Github user srdo commented on the issue:

    https://github.com/apache/storm/pull/1924
  
    I think it would be good to get some of the assumptions I've made down in 
writing, so I just wrote down a more thorough explanation of the issues I think 
this PR should fix, and what changes I think it should make:
    
    The intention of this PR is to fix an issue where the spout has emitted 
maxUncommittedOffsets (or more) tuples, and some of them fail, and the spout 
then hangs because the `numUncommittedOffsets < maxUncommittedOffsets` check 
when deciding whether to poll doesn't account for retriable tuples. Blindly 
polling when there are retriable tuples will fix this issue, but leads to us 
not being able to bound the number of offsets the consumer has read past the 
last committed offset.
    
    For an example of a case where we can't put a bound on uncommitted offsets, 
say that partition 0 has maxUncommittedOffsets + maxPollRecords emitted tuples 
past the commit offset, and partition 1 has no emitted tuples (or any number 
below maxUncommittedOffsets, it doesn't matter).
    
    When tuples fail and become retriable on partition 0, the spout would 
blindly poll for more tuples. If it gets tuples from partition 0 it's okay, 
since it seeks back to the committed offset for that partition, so it won't go 
beyond committedOffset + maxPollRecords (since the retry logic seeks back to 
the committed offset on every poll, the spout can't go more than maxPollRecords 
beyond that offset). If it gets tuples from partition 1 we're effectively just 
emitting new tuples while ignoring maxUncommittedOffsets. Since we aren't 
controlling which partitions the polled tuples may come from, we can't say 
anything meaningful about a cap on uncommitted offsets. While I think it would 
probably work out to being capped anyway, due to the consumer consuming 
partitions round robin (AFAIK), I'd prefer if the spout implementation doesn't 
make assumptions beyond those guaranteed by the consumer API (in which case we 
should assume any call to `KafkaConsumer.poll` could return messages for an
 y assigned non-paused partition).
    
    So the way to fix that issue is to ensure that if we're polling for 
retriable tuples, we only poll on those partitions that have retriable tuples 
(i.e. we pause the others when doing `doSeekRetriableTopicPartitions`, then 
resume all assigned after calling `KafkaConsumer.poll`). Pausing the other 
partitions should only affect that poll cycle, since once retriable tuples get 
emitted they're no longer retriable, and we won't hit 
`doSeekRetriableTopicPartitions` for those tuples again right away. In most 
polls (no failed tuples, or tuples are failed but not ready for retry), we 
won't hit the pausing case.
    
    If we pause partitions with no retriable tuples when polling on partitions 
with retriable tuples, we should be able to guarantee that any partition never 
gets more than maxUncommittedOffsets + maxPollRecords - 1 past the last 
committed offset. In the case where there are no failed tuples, we can reach 
the limit by having maxUncommittedOffsets - 1 emitted offsets, and polling 
once, getting up to maxPollRecords more. If there are retriable tuples, pausing 
will stop us from ignoring the maxUncommittedOffsets cap for partitions with no 
retriable tuples, and the partitions with retriable tuples won't get more than 
maxPollRecords beyond the last committed offset, since the consumer seeks back 
to that offset when polling for retriable offsets.
    
    There's a second minor issue I'd like this PR to address:
    If maxPollRecords isn't exactly equal to maxUncommittedOffsets, the spout 
can behave in some undesirable ways.
    * If maxPollRecords is greater than maxUncommittedOffsets, the 
maxUncommittedOffsets limit may be exceeded on any one poll. In this case 
there's no reason to have 2 separate variables, since the net effect is the 
same as setting maxUncommittedOffsets to be equal to maxPollRecords. 

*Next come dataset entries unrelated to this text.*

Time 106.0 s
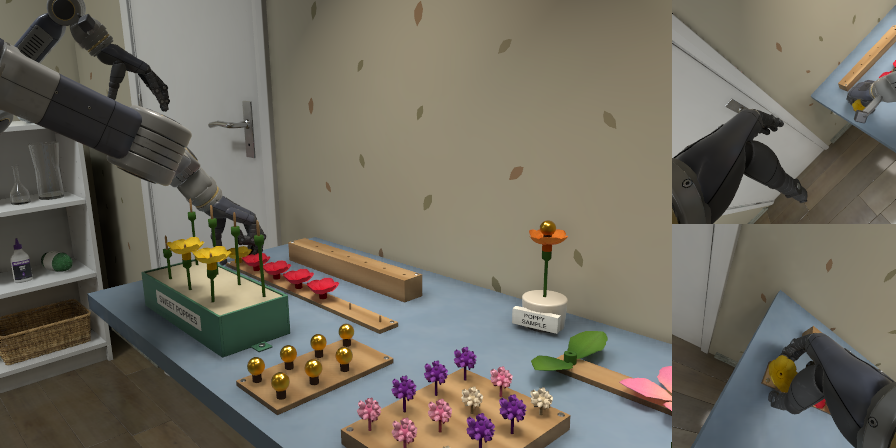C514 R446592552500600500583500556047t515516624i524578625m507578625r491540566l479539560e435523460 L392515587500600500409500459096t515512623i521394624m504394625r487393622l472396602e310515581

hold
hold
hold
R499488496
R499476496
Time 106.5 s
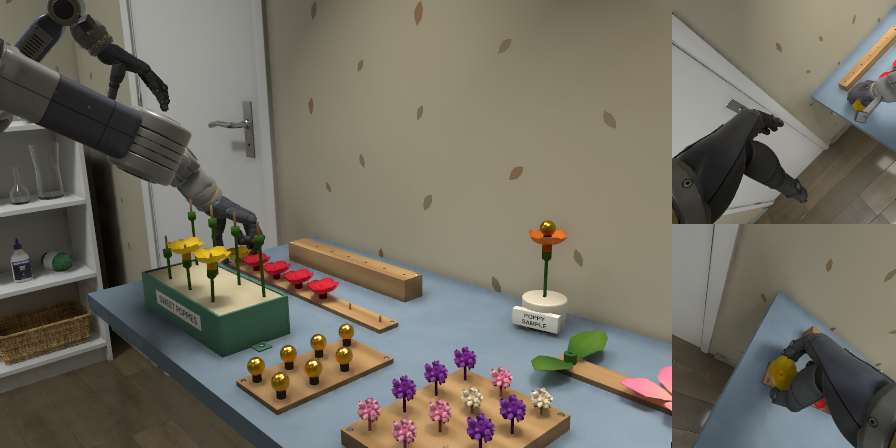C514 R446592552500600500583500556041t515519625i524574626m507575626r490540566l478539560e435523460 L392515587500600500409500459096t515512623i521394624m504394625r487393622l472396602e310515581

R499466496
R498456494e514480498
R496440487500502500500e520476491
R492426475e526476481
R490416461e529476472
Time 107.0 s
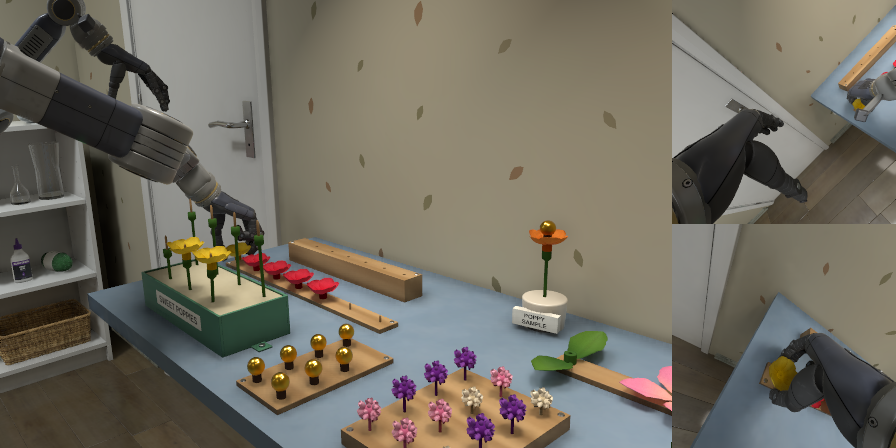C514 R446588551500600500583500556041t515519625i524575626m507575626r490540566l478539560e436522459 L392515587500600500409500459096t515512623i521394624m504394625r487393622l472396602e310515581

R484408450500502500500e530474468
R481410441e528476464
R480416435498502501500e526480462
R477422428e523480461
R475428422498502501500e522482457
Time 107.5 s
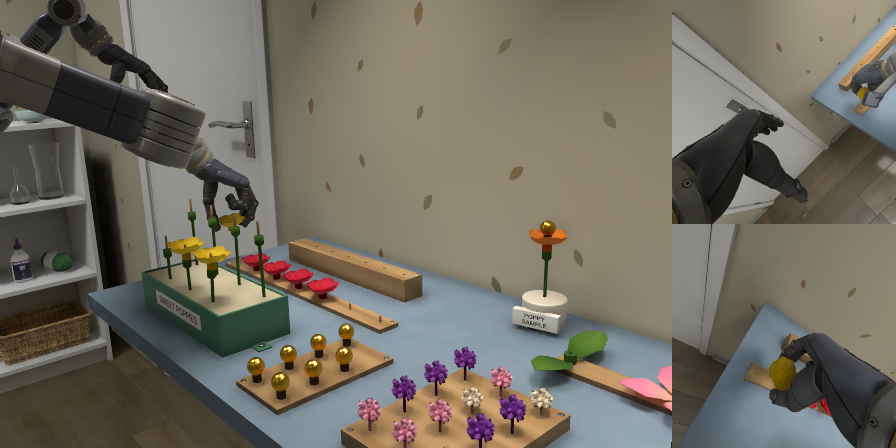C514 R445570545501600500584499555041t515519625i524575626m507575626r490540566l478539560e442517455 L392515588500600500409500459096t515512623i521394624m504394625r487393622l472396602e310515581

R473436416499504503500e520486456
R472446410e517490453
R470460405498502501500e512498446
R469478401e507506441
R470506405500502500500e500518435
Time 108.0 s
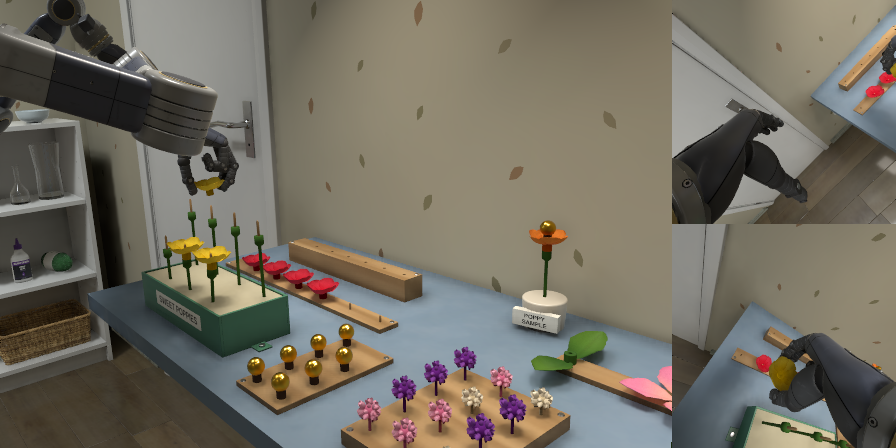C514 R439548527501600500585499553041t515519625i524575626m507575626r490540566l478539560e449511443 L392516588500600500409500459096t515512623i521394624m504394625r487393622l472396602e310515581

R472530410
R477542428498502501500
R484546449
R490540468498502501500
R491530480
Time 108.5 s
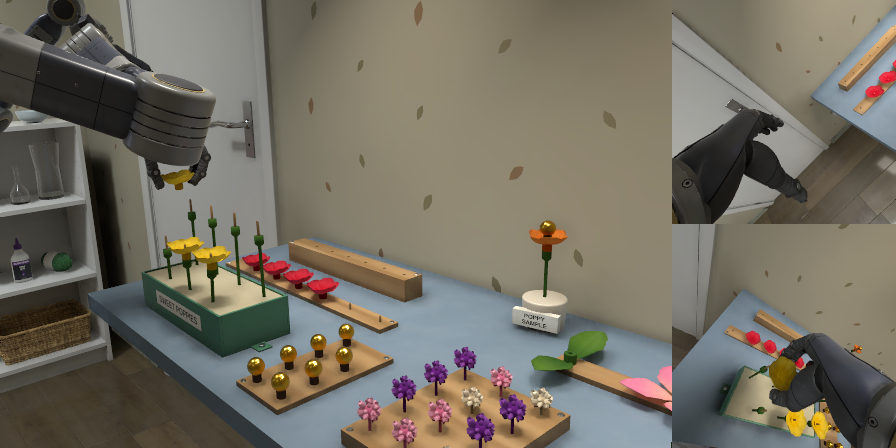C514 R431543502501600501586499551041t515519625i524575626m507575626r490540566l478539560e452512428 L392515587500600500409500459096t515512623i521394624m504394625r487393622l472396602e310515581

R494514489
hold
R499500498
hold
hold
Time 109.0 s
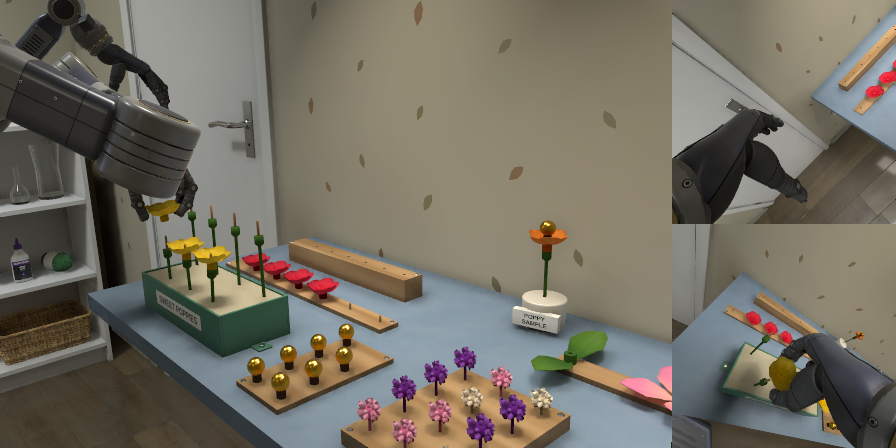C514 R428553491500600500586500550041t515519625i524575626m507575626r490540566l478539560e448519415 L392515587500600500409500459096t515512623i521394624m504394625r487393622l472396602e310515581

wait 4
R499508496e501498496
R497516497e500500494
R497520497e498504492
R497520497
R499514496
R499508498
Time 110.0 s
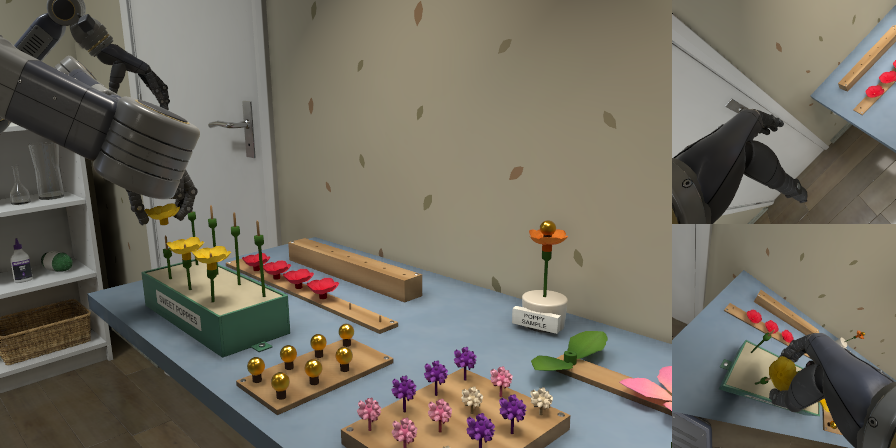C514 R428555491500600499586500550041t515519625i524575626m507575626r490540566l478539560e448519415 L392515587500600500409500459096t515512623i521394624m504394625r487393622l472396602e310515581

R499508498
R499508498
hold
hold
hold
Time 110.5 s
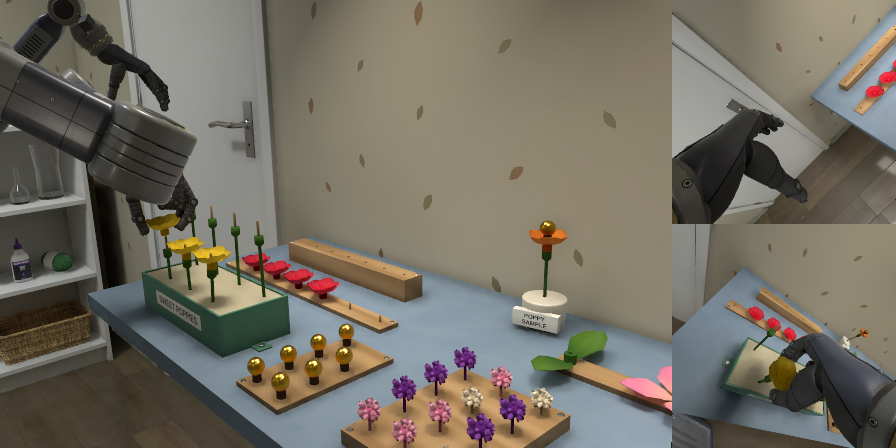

    * If maxPollRecords is less than maxUncommittedOffsets, there's a risk of 
the spout getting stuck on some tuples for a while when it is retrying tuples.
      Say there are 10 retriable tuples following the last committed offset, 
and maxUncommittedOffsets is 10. If maxPollRecords is 5 and the first 5 
retriable tuples are reemitted in the first batch, the next 5 tuples can't be 
emitted until (some of) the first 5 are acked. This is because the spout will 
seek the consumer back to the last committed offset any time there are failed 
tuples, which will lead to it getting the first 5 tuples out of the consumer, 
checking that they are emitted, and skipping them. This will repeat until the 
last committed offset moves. If there are other partitions with tuples 
available, those tuples may get emitted, but the "blocked" partition won't 
progress until some tuples are acked on it.
      
    I think it might make sense to remove maxUncommittedOffsets entirely, and 
have the spout use maxPollRecords instead?
    
    The tl;dr is that I think we should allow polling if there are retriable 
offsets, even if `numUncommittedOffsets >= maxUncommittedOffsets`, we should 
pause non-retriable partitions when polling for retries, and we should maybe 
merge maxUncommittedOffsets and maxPollRecords.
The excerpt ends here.